Applying json to an already-decoded field. When the request has Content-Type: application/json, the body is decoded before it reaches your validator. The field is already a PHP array, so the json rule fails. Use json only for fields where JSON is submitted as a raw string.
No max on array length. Every wildcard rule multiplies by the element count. Without an upper bound, a malicious client can submit a massive array and tie up your server. Treat max on arrays the same way you treat max on strings – always set it for public endpoints.
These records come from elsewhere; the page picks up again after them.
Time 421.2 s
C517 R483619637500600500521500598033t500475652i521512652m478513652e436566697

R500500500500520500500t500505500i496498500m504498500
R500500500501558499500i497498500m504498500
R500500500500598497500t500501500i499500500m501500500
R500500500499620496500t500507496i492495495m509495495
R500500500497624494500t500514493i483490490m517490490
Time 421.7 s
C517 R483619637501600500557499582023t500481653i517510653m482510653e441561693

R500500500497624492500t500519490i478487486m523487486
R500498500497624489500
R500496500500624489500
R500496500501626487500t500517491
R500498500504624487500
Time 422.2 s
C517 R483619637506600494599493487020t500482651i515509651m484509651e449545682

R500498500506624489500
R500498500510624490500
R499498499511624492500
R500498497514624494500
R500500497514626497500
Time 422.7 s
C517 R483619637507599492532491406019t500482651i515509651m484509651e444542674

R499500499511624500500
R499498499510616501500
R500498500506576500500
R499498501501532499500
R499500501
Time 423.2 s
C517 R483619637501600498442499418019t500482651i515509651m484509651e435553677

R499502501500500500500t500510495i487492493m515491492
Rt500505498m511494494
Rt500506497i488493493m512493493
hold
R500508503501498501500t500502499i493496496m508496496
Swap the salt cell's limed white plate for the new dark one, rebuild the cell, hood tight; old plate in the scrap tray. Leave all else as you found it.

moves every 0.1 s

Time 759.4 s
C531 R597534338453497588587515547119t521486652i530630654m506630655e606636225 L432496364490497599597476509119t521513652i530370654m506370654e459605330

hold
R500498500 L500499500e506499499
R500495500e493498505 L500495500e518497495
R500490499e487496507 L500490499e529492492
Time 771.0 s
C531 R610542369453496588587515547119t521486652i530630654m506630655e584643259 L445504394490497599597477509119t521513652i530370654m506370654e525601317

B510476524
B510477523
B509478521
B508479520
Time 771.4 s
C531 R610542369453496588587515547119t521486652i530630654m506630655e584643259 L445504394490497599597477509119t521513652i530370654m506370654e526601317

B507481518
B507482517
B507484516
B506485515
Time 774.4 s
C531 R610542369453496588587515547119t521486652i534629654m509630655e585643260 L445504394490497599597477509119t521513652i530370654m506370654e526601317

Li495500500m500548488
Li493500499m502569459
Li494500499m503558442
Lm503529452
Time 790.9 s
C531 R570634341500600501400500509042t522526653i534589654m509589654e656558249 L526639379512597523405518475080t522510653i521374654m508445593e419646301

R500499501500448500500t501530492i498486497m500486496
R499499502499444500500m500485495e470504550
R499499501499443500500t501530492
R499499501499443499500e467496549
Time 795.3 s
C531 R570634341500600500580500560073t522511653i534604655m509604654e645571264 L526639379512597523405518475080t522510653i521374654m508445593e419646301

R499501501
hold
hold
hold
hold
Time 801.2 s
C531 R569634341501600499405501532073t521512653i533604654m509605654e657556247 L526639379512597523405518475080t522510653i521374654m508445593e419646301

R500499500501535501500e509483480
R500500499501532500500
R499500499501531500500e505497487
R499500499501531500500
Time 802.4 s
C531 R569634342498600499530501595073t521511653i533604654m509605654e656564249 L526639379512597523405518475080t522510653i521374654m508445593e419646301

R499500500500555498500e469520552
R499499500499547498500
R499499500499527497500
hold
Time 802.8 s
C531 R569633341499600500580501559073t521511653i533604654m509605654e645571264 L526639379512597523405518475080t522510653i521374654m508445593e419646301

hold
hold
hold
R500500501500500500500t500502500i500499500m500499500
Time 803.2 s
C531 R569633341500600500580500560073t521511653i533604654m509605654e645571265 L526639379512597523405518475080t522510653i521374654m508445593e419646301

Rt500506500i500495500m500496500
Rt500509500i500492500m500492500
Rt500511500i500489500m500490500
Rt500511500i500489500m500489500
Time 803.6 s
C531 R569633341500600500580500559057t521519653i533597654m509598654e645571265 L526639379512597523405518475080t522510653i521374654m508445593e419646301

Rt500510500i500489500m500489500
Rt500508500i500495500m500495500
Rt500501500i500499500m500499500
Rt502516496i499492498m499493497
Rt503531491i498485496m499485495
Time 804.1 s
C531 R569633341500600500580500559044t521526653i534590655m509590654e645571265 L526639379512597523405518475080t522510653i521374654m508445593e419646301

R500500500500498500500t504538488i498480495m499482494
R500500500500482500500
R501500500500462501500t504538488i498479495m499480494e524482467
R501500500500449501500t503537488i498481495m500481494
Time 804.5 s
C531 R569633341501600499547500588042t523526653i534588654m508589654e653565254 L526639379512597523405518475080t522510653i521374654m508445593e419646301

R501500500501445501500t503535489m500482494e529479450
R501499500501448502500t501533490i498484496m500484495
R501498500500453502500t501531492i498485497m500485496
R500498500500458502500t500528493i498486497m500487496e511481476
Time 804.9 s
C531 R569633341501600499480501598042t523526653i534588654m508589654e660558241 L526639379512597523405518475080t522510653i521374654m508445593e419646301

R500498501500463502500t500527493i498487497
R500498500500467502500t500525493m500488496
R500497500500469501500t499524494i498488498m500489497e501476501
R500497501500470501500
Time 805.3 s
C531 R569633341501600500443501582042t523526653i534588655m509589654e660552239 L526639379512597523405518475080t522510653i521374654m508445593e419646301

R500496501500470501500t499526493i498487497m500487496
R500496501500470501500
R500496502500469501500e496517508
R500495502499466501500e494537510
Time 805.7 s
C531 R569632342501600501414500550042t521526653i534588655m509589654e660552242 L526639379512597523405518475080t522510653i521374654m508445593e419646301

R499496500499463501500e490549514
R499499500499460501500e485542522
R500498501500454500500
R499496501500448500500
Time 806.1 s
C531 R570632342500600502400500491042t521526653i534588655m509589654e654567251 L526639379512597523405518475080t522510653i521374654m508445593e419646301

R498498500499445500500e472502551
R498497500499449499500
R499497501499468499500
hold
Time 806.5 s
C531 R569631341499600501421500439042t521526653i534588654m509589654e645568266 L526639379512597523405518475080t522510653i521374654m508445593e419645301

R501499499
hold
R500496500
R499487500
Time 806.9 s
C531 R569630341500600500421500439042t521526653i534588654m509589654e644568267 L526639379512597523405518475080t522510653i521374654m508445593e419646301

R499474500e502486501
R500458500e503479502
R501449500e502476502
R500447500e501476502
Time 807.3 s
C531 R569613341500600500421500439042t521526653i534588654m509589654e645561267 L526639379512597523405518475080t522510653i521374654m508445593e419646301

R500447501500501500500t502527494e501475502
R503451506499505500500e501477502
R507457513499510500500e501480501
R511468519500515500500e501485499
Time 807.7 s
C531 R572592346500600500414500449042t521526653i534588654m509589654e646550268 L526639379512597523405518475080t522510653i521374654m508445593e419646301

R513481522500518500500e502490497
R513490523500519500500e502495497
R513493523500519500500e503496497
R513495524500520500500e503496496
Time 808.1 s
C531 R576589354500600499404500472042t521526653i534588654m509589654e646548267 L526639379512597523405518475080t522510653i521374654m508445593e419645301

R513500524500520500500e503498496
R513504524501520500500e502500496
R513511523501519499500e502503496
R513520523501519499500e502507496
Nested error messages are unreadable without :attribute replacement. Default messages for nested array fields produce keys like items.0.options.1.value – meaningless to end users. Always provide custom messages or override attributes() in Form Requests that handle array input.
in_array rule requires a wildcard path. Writing in_array:colors will not work – the rule expects a dotted path to the values of another field, such as in_array:colors.*. Without the .* suffix, the comparison target is the array itself (a single value), not its elements.
Building a custom rule is the right call when none of the built-in array rules match your constraint – for example, validating that array values follow a specific sort order or that a JSON structure matches an external schema definition.